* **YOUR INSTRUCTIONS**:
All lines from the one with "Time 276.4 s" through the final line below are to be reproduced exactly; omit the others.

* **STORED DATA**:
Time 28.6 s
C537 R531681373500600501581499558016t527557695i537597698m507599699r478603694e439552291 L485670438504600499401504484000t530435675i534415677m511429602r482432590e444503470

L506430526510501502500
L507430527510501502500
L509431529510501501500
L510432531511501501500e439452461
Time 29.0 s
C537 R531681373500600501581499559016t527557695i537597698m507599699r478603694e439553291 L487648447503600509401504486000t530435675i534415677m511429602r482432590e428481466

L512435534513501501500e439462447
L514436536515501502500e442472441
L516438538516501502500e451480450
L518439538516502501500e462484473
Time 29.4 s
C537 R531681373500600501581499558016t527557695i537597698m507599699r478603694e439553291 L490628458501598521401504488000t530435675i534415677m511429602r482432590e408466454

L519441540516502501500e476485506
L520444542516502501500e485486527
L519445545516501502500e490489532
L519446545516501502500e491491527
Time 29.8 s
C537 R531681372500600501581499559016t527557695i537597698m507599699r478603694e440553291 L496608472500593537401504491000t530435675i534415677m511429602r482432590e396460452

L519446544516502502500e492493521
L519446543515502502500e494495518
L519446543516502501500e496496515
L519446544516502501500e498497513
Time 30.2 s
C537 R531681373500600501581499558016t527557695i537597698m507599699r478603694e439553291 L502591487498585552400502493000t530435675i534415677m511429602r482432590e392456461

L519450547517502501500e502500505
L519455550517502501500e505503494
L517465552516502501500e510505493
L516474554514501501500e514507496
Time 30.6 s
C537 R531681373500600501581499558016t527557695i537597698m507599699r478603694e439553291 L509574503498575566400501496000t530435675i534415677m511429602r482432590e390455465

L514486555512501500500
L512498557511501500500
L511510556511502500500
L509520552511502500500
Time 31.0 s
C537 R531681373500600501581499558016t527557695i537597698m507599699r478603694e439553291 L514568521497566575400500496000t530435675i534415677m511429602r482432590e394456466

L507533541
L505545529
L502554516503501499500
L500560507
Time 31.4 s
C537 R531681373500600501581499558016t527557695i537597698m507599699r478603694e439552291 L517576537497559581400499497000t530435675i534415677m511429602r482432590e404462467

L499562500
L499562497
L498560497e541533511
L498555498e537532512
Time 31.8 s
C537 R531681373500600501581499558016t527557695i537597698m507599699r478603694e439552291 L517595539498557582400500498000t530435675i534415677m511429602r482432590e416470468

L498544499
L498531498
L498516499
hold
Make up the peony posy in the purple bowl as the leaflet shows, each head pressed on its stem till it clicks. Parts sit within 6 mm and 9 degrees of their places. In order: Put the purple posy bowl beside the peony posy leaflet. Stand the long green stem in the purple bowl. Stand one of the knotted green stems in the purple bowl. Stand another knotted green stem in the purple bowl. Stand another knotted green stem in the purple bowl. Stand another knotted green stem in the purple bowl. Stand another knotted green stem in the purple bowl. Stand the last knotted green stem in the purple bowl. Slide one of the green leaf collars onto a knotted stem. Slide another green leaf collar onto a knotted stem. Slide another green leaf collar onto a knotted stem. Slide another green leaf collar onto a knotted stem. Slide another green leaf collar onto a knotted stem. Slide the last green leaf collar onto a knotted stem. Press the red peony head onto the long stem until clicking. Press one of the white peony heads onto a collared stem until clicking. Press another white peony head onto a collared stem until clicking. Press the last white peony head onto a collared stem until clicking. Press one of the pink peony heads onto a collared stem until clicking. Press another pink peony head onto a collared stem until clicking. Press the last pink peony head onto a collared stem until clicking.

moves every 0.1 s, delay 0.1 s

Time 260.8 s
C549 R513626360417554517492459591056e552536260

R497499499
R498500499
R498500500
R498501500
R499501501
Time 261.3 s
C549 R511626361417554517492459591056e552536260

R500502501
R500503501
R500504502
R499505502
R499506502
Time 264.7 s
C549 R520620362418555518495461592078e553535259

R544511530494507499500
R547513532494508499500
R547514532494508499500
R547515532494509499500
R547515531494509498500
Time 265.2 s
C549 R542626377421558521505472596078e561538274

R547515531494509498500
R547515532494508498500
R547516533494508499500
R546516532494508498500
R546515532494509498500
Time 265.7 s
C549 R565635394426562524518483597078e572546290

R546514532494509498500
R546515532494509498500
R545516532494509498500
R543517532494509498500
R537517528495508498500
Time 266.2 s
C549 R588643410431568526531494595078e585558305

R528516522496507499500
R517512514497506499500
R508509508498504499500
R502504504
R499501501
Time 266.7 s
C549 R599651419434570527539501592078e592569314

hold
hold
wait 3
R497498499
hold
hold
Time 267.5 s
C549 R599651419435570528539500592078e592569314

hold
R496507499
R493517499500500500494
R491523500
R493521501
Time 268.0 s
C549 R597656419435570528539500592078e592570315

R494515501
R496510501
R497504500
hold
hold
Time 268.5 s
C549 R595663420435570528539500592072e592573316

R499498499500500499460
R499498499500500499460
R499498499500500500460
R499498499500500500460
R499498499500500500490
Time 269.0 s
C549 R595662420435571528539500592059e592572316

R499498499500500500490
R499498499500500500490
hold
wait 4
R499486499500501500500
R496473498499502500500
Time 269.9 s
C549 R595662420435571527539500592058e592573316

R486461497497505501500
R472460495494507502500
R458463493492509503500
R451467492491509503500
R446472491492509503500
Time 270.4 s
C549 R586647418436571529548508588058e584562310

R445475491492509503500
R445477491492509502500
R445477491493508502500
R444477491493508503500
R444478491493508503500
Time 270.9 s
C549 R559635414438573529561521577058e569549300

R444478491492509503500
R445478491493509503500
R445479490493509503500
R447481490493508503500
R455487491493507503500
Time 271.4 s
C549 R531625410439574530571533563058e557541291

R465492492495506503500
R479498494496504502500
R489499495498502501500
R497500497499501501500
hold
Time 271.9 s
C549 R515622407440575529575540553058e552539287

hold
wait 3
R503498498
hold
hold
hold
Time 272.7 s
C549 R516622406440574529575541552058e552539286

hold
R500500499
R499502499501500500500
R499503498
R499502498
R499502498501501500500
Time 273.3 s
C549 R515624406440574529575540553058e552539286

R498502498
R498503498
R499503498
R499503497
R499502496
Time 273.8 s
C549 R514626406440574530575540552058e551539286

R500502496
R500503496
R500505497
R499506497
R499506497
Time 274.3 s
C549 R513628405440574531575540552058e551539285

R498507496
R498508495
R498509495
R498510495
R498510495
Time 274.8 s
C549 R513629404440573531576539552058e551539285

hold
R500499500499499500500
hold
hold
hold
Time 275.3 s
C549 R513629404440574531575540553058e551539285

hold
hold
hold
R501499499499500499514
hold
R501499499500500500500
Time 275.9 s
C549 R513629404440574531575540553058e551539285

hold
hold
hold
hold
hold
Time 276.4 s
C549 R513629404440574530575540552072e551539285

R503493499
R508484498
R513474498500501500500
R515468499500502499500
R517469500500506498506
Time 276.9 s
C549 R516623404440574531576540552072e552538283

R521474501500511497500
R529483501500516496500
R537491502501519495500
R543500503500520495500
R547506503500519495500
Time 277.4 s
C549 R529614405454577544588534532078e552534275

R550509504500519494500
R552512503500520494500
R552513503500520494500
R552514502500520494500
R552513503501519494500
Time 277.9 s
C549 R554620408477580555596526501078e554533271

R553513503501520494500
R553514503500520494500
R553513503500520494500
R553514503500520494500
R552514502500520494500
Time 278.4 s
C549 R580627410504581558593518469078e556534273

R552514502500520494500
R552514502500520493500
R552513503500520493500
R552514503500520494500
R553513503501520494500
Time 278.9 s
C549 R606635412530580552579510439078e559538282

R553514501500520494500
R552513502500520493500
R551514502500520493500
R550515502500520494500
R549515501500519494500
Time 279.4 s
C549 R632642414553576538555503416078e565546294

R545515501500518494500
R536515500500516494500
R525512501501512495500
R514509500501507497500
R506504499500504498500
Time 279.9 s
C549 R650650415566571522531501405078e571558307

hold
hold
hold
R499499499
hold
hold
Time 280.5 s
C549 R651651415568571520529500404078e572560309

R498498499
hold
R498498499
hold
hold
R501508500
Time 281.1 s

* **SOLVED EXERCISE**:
Time 276.4 s
C549 R513629404440574530575540552072e551539285

R503493499
R508484498
R513474498500501500500
R515468499500502499500
R517469500500506498506
Time 276.9 s
C549 R516623404440574531576540552072e552538283

R521474501500511497500
R529483501500516496500
R537491502501519495500
R543500503500520495500
R547506503500519495500
Time 277.4 s
C549 R529614405454577544588534532078e552534275

R550509504500519494500
R552512503500520494500
R552513503500520494500
R552514502500520494500
R552513503501519494500
Time 277.9 s
C549 R554620408477580555596526501078e554533271

R553513503501520494500
R553514503500520494500
R553513503500520494500
R553514503500520494500
R552514502500520494500
Time 278.4 s
C549 R580627410504581558593518469078e556534273

R552514502500520494500
R552514502500520493500
R552513503500520493500
R552514503500520494500
R553513503501520494500
Time 278.9 s
C549 R606635412530580552579510439078e559538282

R553514501500520494500
R552513502500520493500
R551514502500520493500
R550515502500520494500
R549515501500519494500
Time 279.4 s
C549 R632642414553576538555503416078e565546294

R545515501500518494500
R536515500500516494500
R525512501501512495500
R514509500501507497500
R506504499500504498500
Time 279.9 s
C549 R650650415566571522531501405078e571558307

hold
hold
hold
R499499499
hold
hold
Time 280.5 s
C549 R651651415568571520529500404078e572560309

R498498499
hold
R498498499
hold
hold
R501508500
Time 281.1 s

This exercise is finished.